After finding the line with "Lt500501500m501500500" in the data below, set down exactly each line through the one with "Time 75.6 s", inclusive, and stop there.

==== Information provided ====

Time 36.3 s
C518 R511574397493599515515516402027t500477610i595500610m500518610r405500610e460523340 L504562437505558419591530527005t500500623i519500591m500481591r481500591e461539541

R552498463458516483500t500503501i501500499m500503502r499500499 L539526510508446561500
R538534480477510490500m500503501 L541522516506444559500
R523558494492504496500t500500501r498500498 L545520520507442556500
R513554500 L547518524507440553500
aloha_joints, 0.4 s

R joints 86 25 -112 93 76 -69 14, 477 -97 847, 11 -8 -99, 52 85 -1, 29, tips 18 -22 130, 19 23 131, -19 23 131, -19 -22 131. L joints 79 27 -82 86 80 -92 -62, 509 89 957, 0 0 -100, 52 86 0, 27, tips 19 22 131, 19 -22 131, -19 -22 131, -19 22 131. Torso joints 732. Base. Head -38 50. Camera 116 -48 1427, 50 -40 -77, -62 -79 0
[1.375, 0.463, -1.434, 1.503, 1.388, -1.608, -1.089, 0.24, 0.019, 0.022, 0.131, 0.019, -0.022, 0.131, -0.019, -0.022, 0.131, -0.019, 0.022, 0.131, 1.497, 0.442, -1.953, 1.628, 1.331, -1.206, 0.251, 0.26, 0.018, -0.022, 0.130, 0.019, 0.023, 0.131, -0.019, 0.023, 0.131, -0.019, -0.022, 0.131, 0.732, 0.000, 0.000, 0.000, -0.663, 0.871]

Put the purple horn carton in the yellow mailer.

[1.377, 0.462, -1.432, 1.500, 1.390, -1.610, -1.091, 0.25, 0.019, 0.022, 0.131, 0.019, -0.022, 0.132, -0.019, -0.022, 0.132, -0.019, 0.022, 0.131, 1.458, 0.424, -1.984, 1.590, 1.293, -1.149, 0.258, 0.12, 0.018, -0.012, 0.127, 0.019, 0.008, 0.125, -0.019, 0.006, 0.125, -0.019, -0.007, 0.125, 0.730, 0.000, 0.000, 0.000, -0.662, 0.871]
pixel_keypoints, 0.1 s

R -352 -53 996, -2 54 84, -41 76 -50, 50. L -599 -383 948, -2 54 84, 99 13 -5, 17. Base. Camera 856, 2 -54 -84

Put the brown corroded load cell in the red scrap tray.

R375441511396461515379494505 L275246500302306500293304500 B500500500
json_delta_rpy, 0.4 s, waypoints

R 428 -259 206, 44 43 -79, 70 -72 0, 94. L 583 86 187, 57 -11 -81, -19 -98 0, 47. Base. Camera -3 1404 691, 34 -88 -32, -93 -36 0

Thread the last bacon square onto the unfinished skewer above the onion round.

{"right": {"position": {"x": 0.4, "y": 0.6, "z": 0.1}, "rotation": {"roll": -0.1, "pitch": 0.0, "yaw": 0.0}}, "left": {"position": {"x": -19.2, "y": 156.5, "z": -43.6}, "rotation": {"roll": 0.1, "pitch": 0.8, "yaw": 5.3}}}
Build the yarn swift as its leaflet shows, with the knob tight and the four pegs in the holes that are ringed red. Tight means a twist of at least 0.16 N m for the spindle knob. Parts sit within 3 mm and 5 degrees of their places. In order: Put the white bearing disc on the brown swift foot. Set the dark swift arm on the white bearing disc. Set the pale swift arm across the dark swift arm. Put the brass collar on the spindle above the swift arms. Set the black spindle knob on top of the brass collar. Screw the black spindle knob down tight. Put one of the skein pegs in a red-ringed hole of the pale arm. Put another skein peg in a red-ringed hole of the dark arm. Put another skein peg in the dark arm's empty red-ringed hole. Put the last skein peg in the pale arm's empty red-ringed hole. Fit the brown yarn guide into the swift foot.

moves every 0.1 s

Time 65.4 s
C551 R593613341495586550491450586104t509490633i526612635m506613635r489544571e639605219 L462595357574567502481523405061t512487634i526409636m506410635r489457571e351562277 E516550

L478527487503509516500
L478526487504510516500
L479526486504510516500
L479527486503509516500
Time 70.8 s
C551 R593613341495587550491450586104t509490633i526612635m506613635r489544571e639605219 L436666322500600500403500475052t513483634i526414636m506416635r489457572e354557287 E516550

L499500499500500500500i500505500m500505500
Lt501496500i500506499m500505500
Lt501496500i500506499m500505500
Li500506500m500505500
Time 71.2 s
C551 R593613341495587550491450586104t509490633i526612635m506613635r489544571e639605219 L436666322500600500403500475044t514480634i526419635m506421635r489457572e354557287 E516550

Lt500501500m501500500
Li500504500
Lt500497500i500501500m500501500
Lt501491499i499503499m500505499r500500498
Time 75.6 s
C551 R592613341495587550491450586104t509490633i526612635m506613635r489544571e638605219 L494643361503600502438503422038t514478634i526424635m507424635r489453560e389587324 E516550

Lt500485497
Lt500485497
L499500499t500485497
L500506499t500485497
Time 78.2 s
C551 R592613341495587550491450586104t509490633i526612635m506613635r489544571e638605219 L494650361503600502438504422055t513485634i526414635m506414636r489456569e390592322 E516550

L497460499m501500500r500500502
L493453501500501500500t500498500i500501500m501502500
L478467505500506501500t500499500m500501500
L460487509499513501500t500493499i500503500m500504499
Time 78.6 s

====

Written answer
Lt500501500m501500500
Li500504500
Lt500497500i500501500m500501500
Lt501491499i499503499m500505499r500500498
Time 75.6 s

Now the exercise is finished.